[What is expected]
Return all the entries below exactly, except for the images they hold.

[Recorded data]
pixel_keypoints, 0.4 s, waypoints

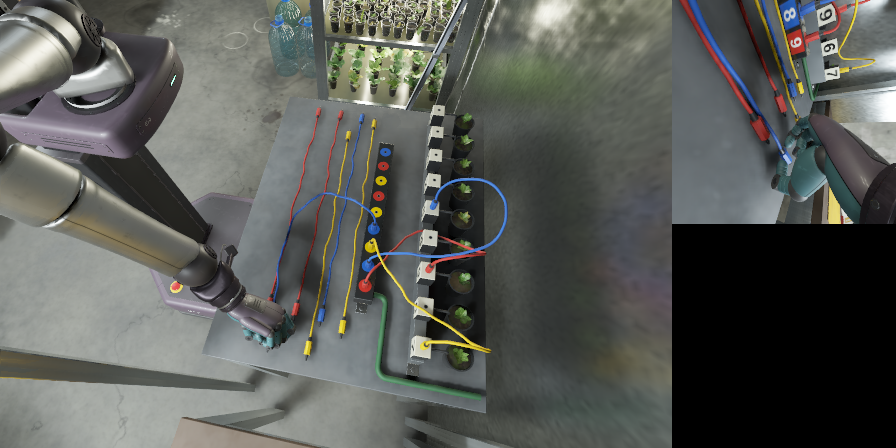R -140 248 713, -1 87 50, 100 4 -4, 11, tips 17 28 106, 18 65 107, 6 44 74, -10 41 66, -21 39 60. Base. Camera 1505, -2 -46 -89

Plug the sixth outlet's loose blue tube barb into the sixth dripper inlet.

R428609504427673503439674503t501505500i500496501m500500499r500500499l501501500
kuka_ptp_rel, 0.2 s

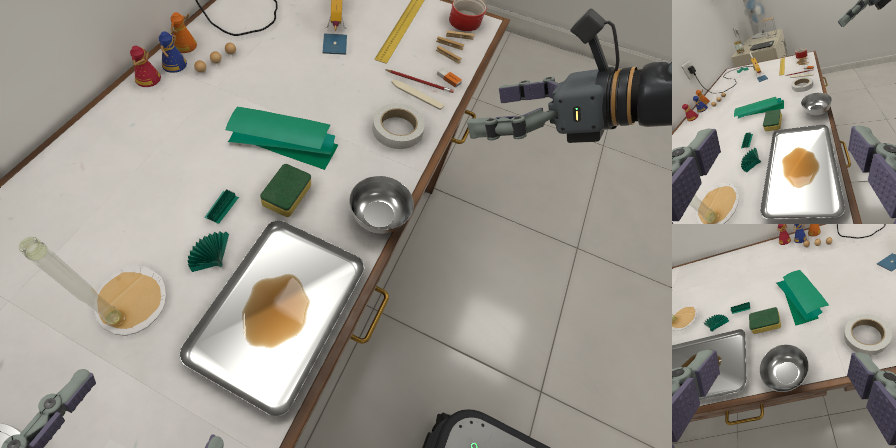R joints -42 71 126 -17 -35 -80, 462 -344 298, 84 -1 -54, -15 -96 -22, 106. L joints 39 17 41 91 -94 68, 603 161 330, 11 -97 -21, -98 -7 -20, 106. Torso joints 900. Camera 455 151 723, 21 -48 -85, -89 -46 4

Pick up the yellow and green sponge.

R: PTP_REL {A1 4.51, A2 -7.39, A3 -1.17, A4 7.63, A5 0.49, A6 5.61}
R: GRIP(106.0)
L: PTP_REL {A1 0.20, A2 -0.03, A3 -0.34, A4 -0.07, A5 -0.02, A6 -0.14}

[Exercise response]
pixel_keypoints, 0.4 s, waypoints

R -140 248 713, -1 87 50, 100 4 -4, 11, tips 17 28 106, 18 65 107, 6 44 74, -10 41 66, -21 39 60. Base. Camera 1505, -2 -46 -89

Plug the sixth outlet's loose blue tube barb into the sixth dripper inlet.

R428609504427673503439674503t501505500i500496501m500500499r500500499l501501500
kuka_ptp_rel, 0.2 s

R joints -42 71 126 -17 -35 -80, 462 -344 298, 84 -1 -54, -15 -96 -22, 106. L joints 39 17 41 91 -94 68, 603 161 330, 11 -97 -21, -98 -7 -20, 106. Torso joints 900. Camera 455 151 723, 21 -48 -85, -89 -46 4

Pick up the yellow and green sponge.

R: PTP_REL {A1 4.51, A2 -7.39, A3 -1.17, A4 7.63, A5 0.49, A6 5.61}
R: GRIP(106.0)
L: PTP_REL {A1 0.20, A2 -0.03, A3 -0.34, A4 -0.07, A5 -0.02, A6 -0.14}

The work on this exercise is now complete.